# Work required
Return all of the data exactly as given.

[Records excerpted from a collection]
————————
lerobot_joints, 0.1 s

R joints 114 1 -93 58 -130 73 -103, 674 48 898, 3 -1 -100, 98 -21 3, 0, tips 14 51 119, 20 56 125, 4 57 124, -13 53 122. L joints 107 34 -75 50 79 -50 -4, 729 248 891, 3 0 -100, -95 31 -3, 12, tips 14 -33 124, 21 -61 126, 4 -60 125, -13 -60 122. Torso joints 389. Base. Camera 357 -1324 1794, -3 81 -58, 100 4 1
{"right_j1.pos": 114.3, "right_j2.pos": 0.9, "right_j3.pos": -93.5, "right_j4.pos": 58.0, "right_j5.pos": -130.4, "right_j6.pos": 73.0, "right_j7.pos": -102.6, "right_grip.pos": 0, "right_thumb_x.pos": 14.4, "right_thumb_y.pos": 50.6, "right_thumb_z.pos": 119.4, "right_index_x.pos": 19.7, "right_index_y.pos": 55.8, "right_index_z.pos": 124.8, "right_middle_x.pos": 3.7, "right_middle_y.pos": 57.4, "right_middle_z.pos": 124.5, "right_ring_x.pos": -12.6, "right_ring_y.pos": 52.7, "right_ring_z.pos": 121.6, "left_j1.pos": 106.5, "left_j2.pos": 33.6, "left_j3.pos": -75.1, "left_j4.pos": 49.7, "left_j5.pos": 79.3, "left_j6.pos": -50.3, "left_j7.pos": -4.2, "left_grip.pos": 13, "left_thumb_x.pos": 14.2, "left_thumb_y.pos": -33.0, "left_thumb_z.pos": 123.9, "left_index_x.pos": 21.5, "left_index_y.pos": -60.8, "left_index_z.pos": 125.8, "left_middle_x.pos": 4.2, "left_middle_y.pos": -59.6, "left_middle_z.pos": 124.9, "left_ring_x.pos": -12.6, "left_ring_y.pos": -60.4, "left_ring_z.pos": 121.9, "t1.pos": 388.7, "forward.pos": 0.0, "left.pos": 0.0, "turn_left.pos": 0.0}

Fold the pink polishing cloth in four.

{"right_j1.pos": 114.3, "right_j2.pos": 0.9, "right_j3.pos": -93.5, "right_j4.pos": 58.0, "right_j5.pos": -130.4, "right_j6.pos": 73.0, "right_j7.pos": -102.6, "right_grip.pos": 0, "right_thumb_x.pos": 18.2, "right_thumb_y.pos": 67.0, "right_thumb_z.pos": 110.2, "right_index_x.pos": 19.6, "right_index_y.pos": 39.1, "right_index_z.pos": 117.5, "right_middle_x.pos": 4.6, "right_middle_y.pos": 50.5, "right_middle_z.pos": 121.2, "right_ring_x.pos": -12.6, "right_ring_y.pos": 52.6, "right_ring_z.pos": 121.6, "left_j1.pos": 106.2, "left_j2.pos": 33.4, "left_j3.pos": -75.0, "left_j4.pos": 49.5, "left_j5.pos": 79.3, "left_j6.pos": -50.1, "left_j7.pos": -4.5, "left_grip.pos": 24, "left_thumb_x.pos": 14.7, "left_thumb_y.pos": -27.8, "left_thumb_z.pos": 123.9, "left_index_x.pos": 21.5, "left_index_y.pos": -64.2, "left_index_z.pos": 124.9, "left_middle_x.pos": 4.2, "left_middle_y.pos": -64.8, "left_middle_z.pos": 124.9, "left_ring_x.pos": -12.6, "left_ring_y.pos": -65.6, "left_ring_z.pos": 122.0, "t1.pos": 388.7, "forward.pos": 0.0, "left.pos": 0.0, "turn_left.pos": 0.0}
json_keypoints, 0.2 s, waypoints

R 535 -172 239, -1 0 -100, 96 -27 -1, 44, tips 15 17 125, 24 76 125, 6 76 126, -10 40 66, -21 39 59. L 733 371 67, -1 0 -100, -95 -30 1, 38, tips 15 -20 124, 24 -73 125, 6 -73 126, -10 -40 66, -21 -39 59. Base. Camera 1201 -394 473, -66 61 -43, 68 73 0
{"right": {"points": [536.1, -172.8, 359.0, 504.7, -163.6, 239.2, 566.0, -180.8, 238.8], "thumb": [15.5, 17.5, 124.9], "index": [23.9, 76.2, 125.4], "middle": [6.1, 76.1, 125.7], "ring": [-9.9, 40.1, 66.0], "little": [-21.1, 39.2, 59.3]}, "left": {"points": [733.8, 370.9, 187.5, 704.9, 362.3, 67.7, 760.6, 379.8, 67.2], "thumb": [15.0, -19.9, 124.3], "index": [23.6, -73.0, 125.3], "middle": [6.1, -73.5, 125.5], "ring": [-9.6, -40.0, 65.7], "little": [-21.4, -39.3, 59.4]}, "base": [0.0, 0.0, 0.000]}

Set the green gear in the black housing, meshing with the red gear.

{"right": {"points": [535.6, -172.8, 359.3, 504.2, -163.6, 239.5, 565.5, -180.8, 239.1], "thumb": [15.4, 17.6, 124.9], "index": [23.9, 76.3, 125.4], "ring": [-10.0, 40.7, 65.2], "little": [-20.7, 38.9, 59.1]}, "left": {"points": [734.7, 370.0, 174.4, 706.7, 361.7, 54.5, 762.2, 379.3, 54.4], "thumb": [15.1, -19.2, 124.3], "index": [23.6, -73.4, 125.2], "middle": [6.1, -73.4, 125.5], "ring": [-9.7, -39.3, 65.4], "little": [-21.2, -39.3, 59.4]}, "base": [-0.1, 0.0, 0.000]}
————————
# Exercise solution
lerobot_joints, 0.1 s

R joints 114 1 -93 58 -130 73 -103, 674 48 898, 3 -1 -100, 98 -21 3, 0, tips 14 51 119, 20 56 125, 4 57 124, -13 53 122. L joints 107 34 -75 50 79 -50 -4, 729 248 891, 3 0 -100, -95 31 -3, 12, tips 14 -33 124, 21 -61 126, 4 -60 125, -13 -60 122. Torso joints 389. Base. Camera 357 -1324 1794, -3 81 -58, 100 4 1
{"right_j1.pos": 114.3, "right_j2.pos": 0.9, "right_j3.pos": -93.5, "right_j4.pos": 58.0, "right_j5.pos": -130.4, "right_j6.pos": 73.0, "right_j7.pos": -102.6, "right_grip.pos": 0, "right_thumb_x.pos": 14.4, "right_thumb_y.pos": 50.6, "right_thumb_z.pos": 119.4, "right_index_x.pos": 19.7, "right_index_y.pos": 55.8, "right_index_z.pos": 124.8, "right_middle_x.pos": 3.7, "right_middle_y.pos": 57.4, "right_middle_z.pos": 124.5, "right_ring_x.pos": -12.6, "right_ring_y.pos": 52.7, "right_ring_z.pos": 121.6, "left_j1.pos": 106.5, "left_j2.pos": 33.6, "left_j3.pos": -75.1, "left_j4.pos": 49.7, "left_j5.pos": 79.3, "left_j6.pos": -50.3, "left_j7.pos": -4.2, "left_grip.pos": 13, "left_thumb_x.pos": 14.2, "left_thumb_y.pos": -33.0, "left_thumb_z.pos": 123.9, "left_index_x.pos": 21.5, "left_index_y.pos": -60.8, "left_index_z.pos": 125.8, "left_middle_x.pos": 4.2, "left_middle_y.pos": -59.6, "left_middle_z.pos": 124.9, "left_ring_x.pos": -12.6, "left_ring_y.pos": -60.4, "left_ring_z.pos": 121.9, "t1.pos": 388.7, "forward.pos": 0.0, "left.pos": 0.0, "turn_left.pos": 0.0}

Fold the pink polishing cloth in four.

{"right_j1.pos": 114.3, "right_j2.pos": 0.9, "right_j3.pos": -93.5, "right_j4.pos": 58.0, "right_j5.pos": -130.4, "right_j6.pos": 73.0, "right_j7.pos": -102.6, "right_grip.pos": 0, "right_thumb_x.pos": 18.2, "right_thumb_y.pos": 67.0, "right_thumb_z.pos": 110.2, "right_index_x.pos": 19.6, "right_index_y.pos": 39.1, "right_index_z.pos": 117.5, "right_middle_x.pos": 4.6, "right_middle_y.pos": 50.5, "right_middle_z.pos": 121.2, "right_ring_x.pos": -12.6, "right_ring_y.pos": 52.6, "right_ring_z.pos": 121.6, "left_j1.pos": 106.2, "left_j2.pos": 33.4, "left_j3.pos": -75.0, "left_j4.pos": 49.5, "left_j5.pos": 79.3, "left_j6.pos": -50.1, "left_j7.pos": -4.5, "left_grip.pos": 24, "left_thumb_x.pos": 14.7, "left_thumb_y.pos": -27.8, "left_thumb_z.pos": 123.9, "left_index_x.pos": 21.5, "left_index_y.pos": -64.2, "left_index_z.pos": 124.9, "left_middle_x.pos": 4.2, "left_middle_y.pos": -64.8, "left_middle_z.pos": 124.9, "left_ring_x.pos": -12.6, "left_ring_y.pos": -65.6, "left_ring_z.pos": 122.0, "t1.pos": 388.7, "forward.pos": 0.0, "left.pos": 0.0, "turn_left.pos": 0.0}
json_keypoints, 0.2 s, waypoints

R 535 -172 239, -1 0 -100, 96 -27 -1, 44, tips 15 17 125, 24 76 125, 6 76 126, -10 40 66, -21 39 59. L 733 371 67, -1 0 -100, -95 -30 1, 38, tips 15 -20 124, 24 -73 125, 6 -73 126, -10 -40 66, -21 -39 59. Base. Camera 1201 -394 473, -66 61 -43, 68 73 0
{"right": {"points": [536.1, -172.8, 359.0, 504.7, -163.6, 239.2, 566.0, -180.8, 238.8], "thumb": [15.5, 17.5, 124.9], "index": [23.9, 76.2, 125.4], "middle": [6.1, 76.1, 125.7], "ring": [-9.9, 40.1, 66.0], "little": [-21.1, 39.2, 59.3]}, "left": {"points": [733.8, 370.9, 187.5, 704.9, 362.3, 67.7, 760.6, 379.8, 67.2], "thumb": [15.0, -19.9, 124.3], "index": [23.6, -73.0, 125.3], "middle": [6.1, -73.5, 125.5], "ring": [-9.6, -40.0, 65.7], "little": [-21.4, -39.3, 59.4]}, "base": [0.0, 0.0, 0.000]}

Set the green gear in the black housing, meshing with the red gear.

{"right": {"points": [535.6, -172.8, 359.3, 504.2, -163.6, 239.5, 565.5, -180.8, 239.1], "thumb": [15.4, 17.6, 124.9], "index": [23.9, 76.3, 125.4], "ring": [-10.0, 40.7, 65.2], "little": [-20.7, 38.9, 59.1]}, "left": {"points": [734.7, 370.0, 174.4, 706.7, 361.7, 54.5, 762.2, 379.3, 54.4], "thumb": [15.1, -19.2, 124.3], "index": [23.6, -73.4, 125.2], "middle": [6.1, -73.4, 125.5], "ring": [-9.7, -39.3, 65.4], "little": [-21.2, -39.3, 59.4]}, "base": [-0.1, 0.0, 0.000]}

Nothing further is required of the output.